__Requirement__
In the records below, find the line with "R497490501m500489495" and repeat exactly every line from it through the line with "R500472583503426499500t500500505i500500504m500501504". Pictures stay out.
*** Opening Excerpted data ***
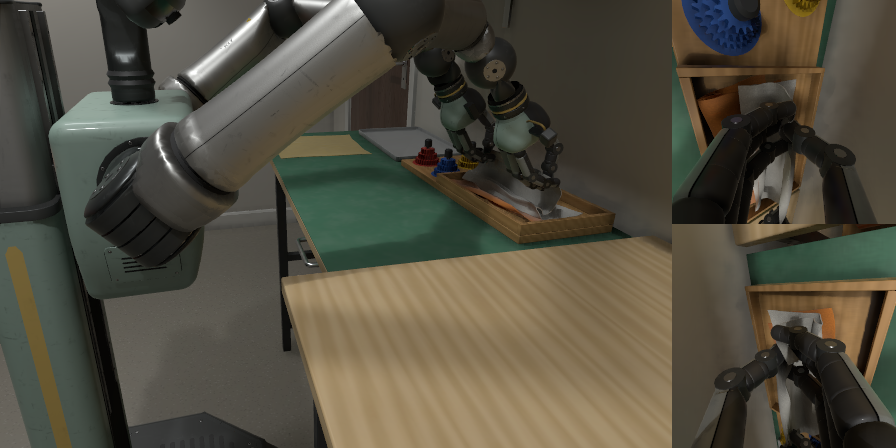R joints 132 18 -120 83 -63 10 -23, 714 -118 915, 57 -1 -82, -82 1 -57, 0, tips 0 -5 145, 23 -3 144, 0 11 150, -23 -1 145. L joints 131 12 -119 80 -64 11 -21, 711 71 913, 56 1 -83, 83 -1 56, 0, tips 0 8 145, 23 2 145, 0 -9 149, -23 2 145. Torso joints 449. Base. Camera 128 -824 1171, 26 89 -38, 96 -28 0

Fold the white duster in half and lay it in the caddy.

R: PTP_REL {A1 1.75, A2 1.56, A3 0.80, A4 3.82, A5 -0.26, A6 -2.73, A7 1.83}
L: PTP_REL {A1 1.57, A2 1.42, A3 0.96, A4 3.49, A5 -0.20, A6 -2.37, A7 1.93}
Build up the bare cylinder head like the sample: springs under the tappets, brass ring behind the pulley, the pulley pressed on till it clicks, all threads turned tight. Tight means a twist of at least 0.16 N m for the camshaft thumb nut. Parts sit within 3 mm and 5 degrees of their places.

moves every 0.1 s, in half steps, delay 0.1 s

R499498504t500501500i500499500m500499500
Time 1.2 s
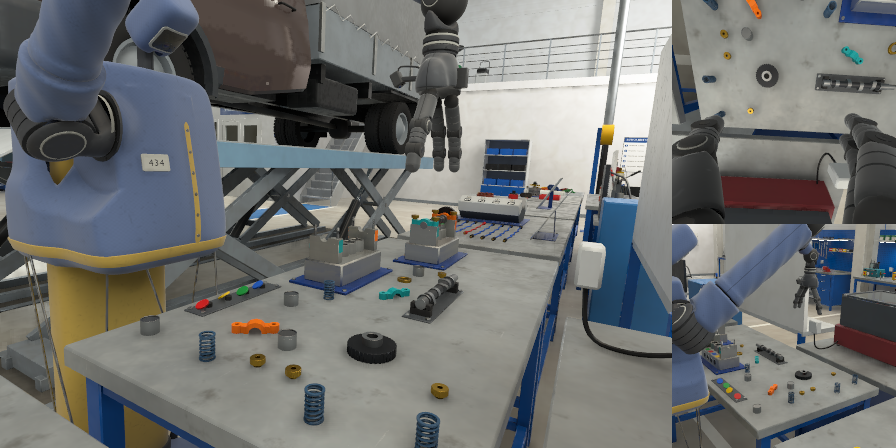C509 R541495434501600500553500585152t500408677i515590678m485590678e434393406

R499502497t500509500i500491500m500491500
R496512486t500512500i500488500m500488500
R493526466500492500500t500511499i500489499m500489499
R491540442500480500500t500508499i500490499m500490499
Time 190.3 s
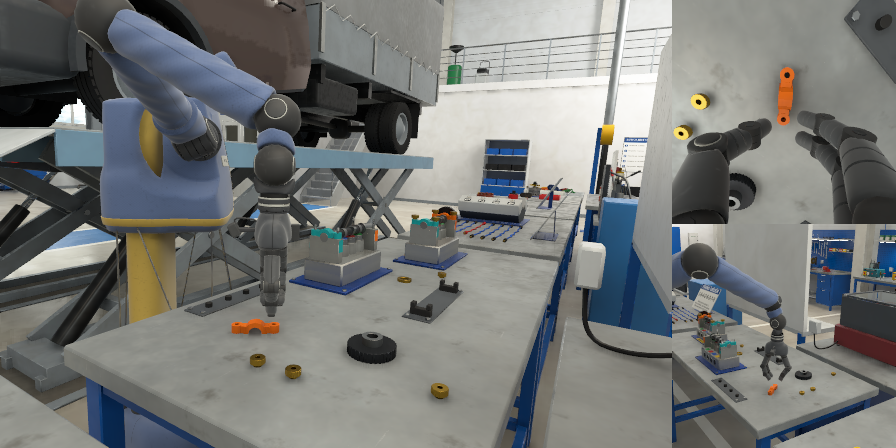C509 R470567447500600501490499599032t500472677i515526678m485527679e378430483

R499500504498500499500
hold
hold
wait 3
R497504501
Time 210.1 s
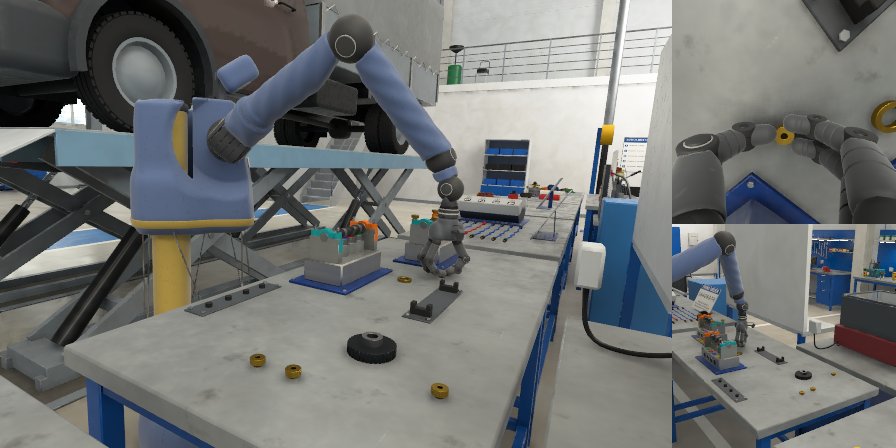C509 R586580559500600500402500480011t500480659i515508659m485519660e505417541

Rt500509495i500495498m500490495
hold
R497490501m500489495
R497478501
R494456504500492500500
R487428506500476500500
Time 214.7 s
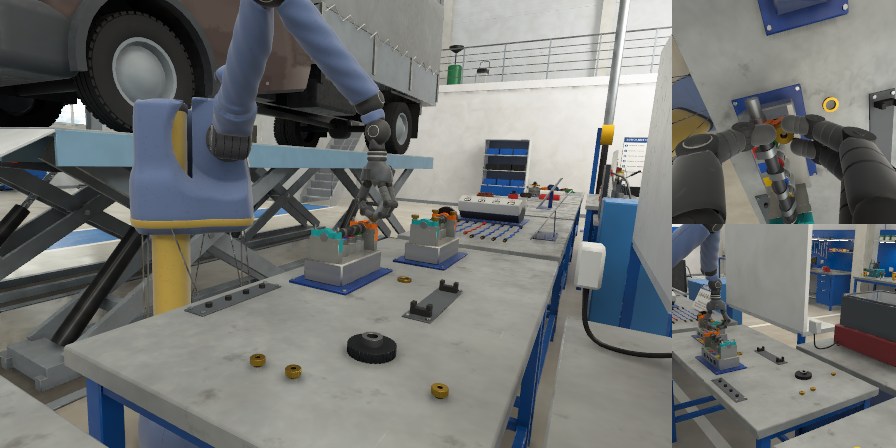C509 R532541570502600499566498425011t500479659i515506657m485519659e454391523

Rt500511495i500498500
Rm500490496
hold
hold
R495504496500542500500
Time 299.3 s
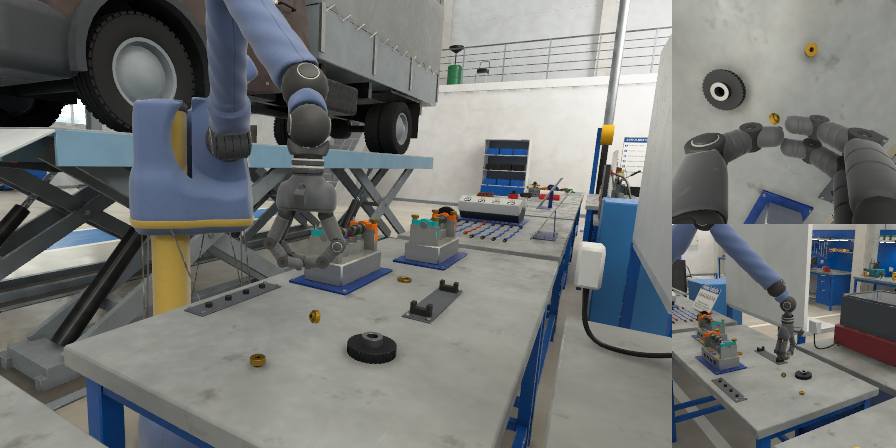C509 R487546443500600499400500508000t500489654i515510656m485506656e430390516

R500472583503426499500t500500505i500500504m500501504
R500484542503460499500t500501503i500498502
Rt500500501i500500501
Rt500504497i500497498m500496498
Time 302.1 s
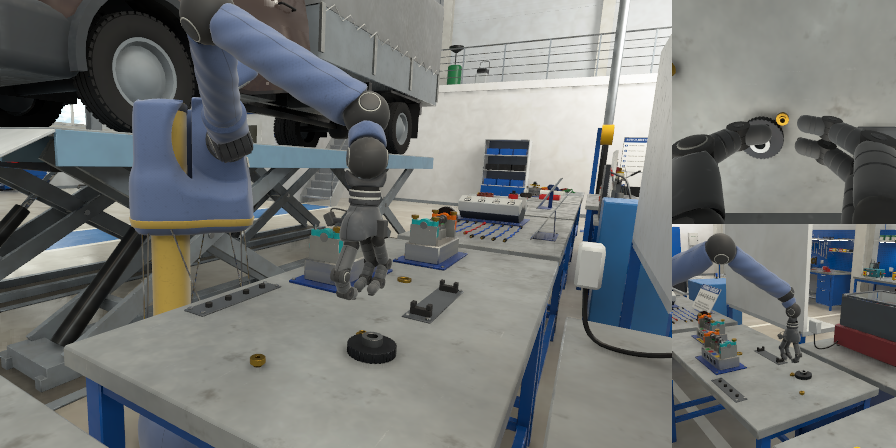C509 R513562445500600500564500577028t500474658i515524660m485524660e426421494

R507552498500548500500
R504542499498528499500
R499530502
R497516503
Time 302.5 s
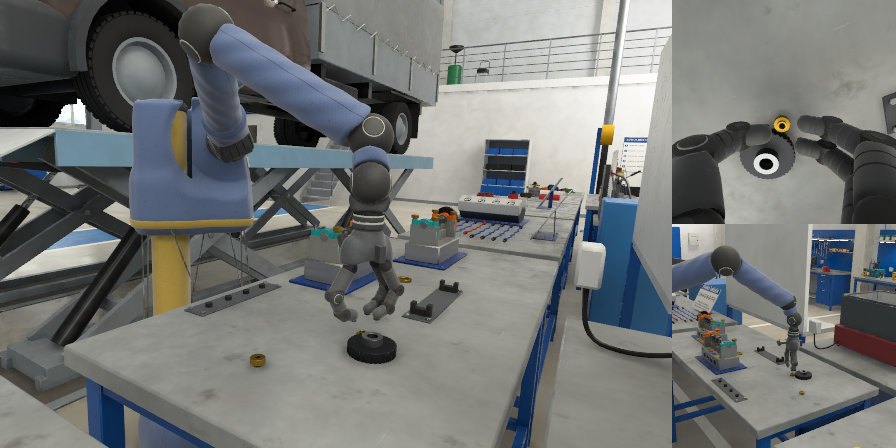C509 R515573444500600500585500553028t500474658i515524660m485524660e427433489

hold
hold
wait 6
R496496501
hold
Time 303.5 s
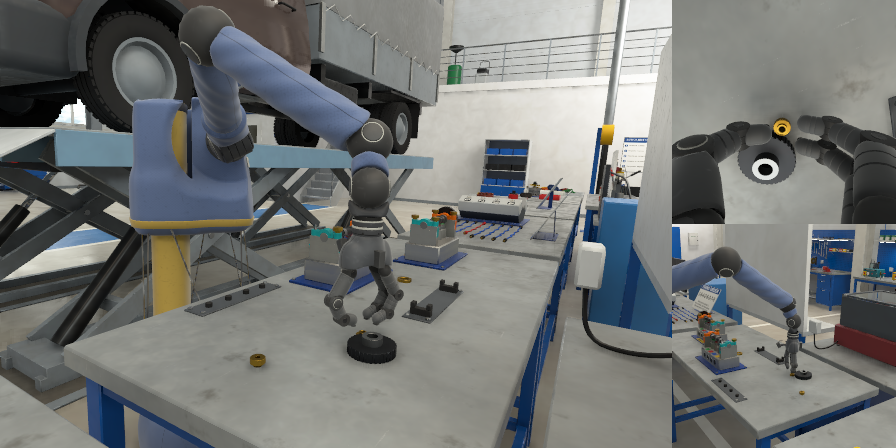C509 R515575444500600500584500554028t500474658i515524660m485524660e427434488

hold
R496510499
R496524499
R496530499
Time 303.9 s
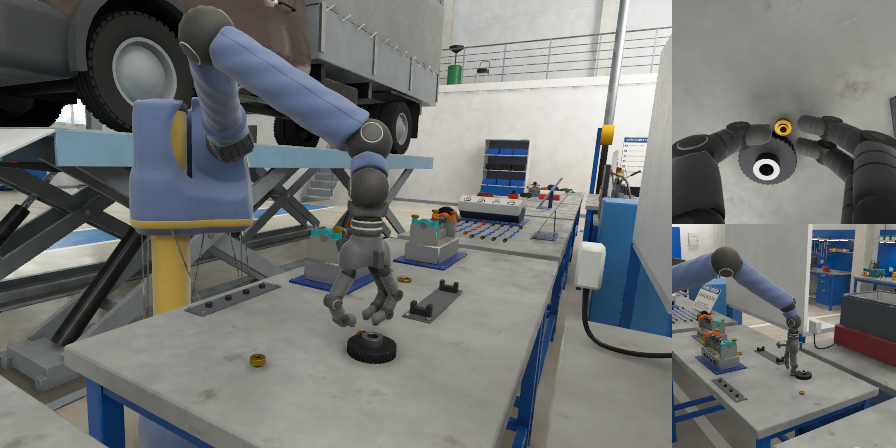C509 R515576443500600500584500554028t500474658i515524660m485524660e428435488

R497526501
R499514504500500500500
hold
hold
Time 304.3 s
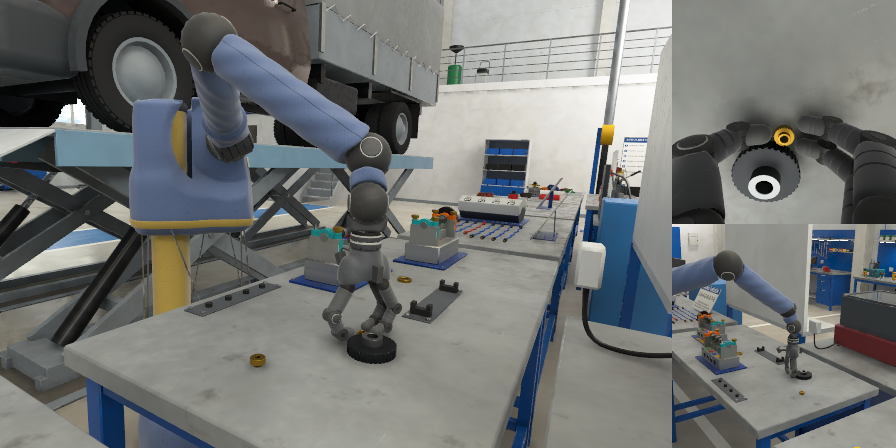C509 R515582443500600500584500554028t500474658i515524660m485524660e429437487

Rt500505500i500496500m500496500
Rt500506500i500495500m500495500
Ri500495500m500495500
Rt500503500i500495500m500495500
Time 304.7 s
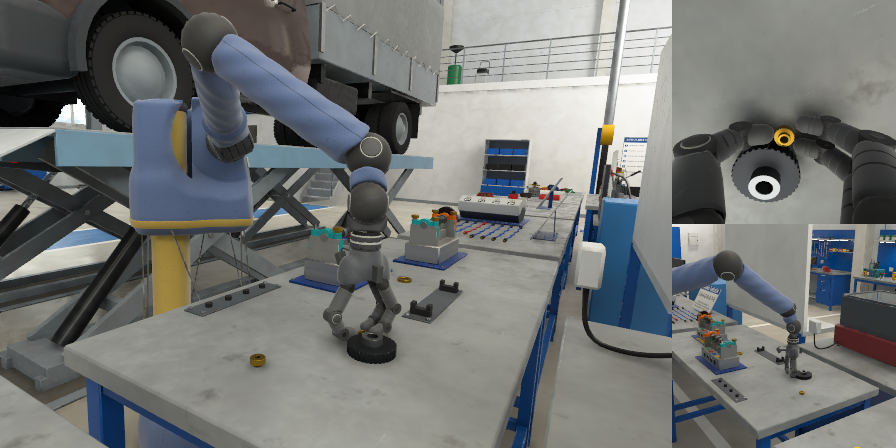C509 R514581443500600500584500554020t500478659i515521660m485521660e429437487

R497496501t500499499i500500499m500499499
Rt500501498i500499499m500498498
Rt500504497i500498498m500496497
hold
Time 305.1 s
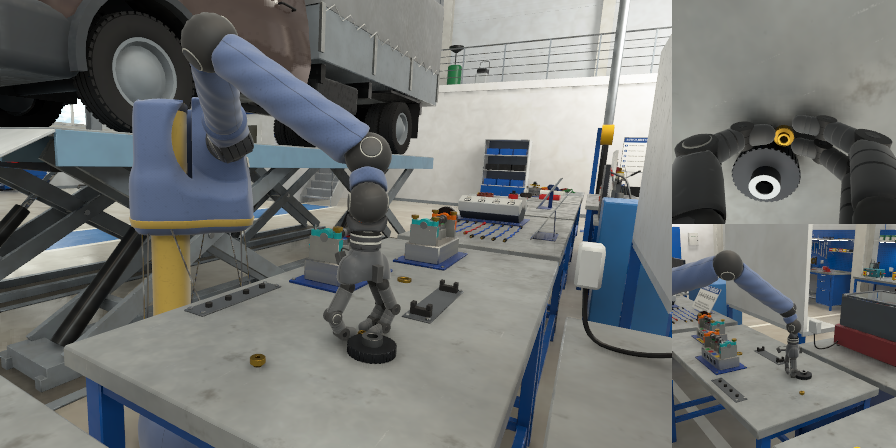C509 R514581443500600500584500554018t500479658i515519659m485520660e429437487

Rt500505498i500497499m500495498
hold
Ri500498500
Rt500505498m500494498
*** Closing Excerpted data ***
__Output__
R497490501m500489495
R497478501
R494456504500492500500
R487428506500476500500
Time 214.7 s
C509 R532541570502600499566498425011t500479659i515506657m485519659e454391523

Rt500511495i500498500
Rm500490496
hold
hold
R495504496500542500500
Time 299.3 s
C509 R487546443500600499400500508000t500489654i515510656m485506656e430390516

R500472583503426499500t500500505i500500504m500501504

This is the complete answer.